Let $\mathbf{S}$ be symmetric positive semidefinite matrix (i.e. one with all eigenvalues real and non-negative). Then there is an orthogonal matrix $\mathbf{U}$ (with its columns forming an orthonormal basis) such that $\mathbf{U}^\top \mathbf{S} \mathbf{U}$ is diagonal; this basis is of course given by eigenvectors of $\mathbf{S}$.
Consider another basis $\mathbf{V}$ consisting of unit-length but non-orthogonal vectors (so columns of $\mathbf{V}$ have unit length but are not orthogonal) that also diagonalizes $\mathbf{S}$, i.e. $\mathbf{V}^\top \mathbf{S} \mathbf{V}$ is diagonal.

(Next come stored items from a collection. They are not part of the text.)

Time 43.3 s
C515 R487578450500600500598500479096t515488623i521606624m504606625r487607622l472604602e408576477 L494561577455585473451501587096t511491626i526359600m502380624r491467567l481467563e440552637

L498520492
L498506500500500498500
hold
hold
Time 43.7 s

I suspect that the following is true: $\mathrm{Tr}(\mathbf{V}^\top \mathbf{S} \mathbf{V}) \le \mathrm{Tr}(\mathbf{S})=\mathrm{Tr}(\mathbf{U}^\top \mathbf{S} \mathbf{U})$. Is it true? If so, how can it be proved?
Furthermore, is it true that the equality is reached iff V is orthogonal?

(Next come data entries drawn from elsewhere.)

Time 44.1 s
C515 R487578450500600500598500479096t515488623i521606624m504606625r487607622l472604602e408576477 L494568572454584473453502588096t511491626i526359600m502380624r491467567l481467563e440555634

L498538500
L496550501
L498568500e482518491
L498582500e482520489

Update: Following some confusion in the comments, I would like to clarify that I am considering $\mathbf{S}$ to represent a bilinear form, not a linear form. So with a change of basis it is transformed as $\mathbf{V}^\top \mathbf{S} \mathbf{V}$ and not as $\mathbf{V}^{-1} \mathbf{S} \mathbf{V}$.
Update 2
Let me illustrate where this question comes from; it might provide some additional intuition. $\mathbf{S}$ is actually a covariance matrix of some data (i.e. I have a set of data points $\mathbf{x}_i \in \mathbb{R}^N$, and $\mathbf{S} = \sum_i \mathbf{x}_i \mathbf{x}_i^\top$, up to a constant factor). Trace of $\mathbf{S}$ is total variance of the data, and it of course stays the same if coordinate system is rotated. Now for any unit vector $\mathbf{v}$, variance of the projection of the data on the axis defined by this vector is equal to $\mathbf{v}^\top\mathbf{S}\mathbf{v}$. If I take $N$ orthogonal unit vectors, then sum of these variances is equal to the total variance. I am interested in the situation when I take $N$ non-orthogonal unit vectors, but they are chosen such that all projections of the data on these vectors have zero correlation (or covariance). This condition is equivalent to $\mathbf{V}^\top \mathbf{S} \mathbf{V}$ being diagonal. This means that my projections are "independent"; therefore I am pretty sure that their variances together cannot exceed total variance; total variance should give maximum amount of variance that can be "distributed" between independent components (with maximum being achieved with principal components).